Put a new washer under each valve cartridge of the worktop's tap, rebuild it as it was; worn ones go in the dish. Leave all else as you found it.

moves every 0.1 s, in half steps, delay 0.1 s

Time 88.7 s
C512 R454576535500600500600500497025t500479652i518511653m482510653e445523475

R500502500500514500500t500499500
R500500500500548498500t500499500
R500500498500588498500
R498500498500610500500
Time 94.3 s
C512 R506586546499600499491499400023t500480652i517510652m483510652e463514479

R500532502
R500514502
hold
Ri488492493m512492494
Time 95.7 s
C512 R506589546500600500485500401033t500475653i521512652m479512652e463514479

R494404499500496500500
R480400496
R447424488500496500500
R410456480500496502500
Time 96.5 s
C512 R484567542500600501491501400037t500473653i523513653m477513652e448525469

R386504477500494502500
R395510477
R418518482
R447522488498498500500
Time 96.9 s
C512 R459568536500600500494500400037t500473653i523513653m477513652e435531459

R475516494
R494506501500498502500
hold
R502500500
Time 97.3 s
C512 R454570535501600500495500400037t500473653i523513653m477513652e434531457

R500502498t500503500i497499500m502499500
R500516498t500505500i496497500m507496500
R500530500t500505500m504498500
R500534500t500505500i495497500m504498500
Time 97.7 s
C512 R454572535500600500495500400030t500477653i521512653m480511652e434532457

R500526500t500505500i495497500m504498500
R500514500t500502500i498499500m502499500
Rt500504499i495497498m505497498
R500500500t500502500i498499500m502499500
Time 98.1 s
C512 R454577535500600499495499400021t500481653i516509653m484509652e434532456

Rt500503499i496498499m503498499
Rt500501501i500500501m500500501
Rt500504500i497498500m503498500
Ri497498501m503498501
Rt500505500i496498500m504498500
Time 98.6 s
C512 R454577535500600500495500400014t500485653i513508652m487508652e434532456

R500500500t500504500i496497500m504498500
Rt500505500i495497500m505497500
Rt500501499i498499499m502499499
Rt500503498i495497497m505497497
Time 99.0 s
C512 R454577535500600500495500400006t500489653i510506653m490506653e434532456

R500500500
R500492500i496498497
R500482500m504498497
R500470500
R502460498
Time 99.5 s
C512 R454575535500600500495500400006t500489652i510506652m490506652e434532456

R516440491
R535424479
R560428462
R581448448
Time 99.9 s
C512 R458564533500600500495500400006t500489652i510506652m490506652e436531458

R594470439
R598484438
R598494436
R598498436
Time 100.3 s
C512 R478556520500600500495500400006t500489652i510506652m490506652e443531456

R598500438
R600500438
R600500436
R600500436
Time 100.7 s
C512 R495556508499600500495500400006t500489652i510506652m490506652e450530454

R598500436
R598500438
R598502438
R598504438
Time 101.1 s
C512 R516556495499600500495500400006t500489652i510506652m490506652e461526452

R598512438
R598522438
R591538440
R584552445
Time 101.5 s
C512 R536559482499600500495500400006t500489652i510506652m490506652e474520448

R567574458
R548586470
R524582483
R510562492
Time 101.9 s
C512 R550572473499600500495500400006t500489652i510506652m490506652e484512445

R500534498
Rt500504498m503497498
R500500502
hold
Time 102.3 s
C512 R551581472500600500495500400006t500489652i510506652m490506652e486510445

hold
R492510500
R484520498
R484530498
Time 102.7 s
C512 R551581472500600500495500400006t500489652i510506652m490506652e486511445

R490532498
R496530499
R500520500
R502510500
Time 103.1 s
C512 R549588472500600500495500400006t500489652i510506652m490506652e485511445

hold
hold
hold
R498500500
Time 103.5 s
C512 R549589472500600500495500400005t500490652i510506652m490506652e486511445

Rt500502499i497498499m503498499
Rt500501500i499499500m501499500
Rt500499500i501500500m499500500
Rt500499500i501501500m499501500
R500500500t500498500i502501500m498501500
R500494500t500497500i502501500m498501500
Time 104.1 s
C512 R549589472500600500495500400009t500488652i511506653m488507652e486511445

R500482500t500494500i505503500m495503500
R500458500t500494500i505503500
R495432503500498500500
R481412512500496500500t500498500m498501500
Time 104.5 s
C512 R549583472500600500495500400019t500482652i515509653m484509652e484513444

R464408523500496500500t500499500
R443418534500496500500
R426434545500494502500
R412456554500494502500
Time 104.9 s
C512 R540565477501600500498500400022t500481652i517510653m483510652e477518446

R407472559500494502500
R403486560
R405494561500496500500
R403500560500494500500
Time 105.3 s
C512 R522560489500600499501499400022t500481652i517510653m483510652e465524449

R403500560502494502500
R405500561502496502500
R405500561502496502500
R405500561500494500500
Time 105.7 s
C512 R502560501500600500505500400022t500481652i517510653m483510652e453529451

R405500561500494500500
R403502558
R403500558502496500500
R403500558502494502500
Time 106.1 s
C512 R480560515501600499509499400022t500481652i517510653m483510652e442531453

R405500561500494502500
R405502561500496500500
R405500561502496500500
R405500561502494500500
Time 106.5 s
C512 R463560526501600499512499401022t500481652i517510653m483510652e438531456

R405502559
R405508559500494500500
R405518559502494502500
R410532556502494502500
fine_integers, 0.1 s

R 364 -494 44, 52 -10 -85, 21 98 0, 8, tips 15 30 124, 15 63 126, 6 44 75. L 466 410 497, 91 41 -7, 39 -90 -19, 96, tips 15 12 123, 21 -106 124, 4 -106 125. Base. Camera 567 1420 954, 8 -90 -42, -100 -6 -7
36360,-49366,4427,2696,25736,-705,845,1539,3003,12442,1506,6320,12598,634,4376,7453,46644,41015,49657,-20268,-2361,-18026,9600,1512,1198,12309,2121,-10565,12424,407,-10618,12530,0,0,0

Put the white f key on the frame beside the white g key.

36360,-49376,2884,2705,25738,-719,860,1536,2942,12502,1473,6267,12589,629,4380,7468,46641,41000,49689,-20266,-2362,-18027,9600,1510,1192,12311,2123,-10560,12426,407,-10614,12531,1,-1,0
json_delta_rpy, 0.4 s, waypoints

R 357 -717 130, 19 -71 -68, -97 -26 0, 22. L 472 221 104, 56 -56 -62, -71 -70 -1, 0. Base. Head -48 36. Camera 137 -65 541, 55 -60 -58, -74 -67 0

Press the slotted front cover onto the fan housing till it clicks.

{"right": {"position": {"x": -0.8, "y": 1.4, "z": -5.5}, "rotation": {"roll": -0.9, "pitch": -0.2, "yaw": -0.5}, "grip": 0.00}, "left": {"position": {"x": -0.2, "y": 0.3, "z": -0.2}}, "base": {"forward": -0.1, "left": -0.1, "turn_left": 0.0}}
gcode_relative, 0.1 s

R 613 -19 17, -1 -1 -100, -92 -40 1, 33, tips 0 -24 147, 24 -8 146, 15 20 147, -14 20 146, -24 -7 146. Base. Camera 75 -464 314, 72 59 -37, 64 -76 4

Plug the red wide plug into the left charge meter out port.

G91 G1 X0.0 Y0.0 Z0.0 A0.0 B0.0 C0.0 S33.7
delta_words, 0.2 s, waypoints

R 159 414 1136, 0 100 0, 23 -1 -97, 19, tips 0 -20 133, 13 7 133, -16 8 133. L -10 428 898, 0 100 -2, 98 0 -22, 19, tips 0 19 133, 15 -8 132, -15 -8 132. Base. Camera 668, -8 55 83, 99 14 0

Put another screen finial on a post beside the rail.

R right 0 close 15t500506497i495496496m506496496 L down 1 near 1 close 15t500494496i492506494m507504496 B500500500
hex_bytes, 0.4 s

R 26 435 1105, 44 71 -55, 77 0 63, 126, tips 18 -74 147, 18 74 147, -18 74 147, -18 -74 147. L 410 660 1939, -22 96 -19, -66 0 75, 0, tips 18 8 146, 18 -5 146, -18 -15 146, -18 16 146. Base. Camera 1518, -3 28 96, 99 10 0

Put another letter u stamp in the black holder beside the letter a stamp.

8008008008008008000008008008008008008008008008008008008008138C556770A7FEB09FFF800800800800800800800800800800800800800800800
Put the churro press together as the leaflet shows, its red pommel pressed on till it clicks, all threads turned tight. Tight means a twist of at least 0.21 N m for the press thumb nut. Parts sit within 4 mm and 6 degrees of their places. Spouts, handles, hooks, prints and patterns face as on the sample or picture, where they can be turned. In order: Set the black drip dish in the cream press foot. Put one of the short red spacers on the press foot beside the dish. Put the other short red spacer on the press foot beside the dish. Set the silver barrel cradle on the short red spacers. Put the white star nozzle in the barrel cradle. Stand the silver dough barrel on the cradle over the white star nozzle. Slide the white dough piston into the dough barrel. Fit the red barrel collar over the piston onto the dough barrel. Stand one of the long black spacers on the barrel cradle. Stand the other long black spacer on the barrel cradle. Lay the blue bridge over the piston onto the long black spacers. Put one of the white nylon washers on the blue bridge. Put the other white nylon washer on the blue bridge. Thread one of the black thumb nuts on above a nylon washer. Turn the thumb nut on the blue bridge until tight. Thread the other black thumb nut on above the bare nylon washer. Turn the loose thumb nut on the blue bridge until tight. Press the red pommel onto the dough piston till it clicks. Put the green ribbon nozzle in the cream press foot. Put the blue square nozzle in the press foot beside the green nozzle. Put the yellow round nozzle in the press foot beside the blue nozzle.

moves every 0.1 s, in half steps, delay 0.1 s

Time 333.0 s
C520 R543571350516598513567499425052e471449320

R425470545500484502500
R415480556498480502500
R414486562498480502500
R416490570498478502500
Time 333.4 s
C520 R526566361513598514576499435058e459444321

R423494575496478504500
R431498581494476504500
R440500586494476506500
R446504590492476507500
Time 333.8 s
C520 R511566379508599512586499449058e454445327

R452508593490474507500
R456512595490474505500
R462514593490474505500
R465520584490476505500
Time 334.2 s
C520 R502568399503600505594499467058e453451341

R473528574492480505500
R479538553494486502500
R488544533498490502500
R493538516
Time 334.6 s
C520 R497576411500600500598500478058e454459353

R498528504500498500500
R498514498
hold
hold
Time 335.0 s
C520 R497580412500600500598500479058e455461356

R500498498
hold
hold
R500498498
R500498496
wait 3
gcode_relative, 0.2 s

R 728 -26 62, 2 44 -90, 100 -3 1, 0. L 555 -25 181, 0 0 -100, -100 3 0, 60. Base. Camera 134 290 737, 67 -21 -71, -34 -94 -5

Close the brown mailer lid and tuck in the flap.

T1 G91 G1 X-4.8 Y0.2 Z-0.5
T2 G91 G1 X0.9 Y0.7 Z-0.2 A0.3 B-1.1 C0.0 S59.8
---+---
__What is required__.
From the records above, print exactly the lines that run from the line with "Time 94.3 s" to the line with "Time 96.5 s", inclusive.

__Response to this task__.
Time 94.3 s
C512 R506586546499600499491499400023t500480652i517510652m483510652e463514479

R500532502
R500514502
hold
Ri488492493m512492494
Time 95.7 s
C512 R506589546500600500485500401033t500475653i521512652m479512652e463514479

R494404499500496500500
R480400496
R447424488500496500500
R410456480500496502500
Time 96.5 s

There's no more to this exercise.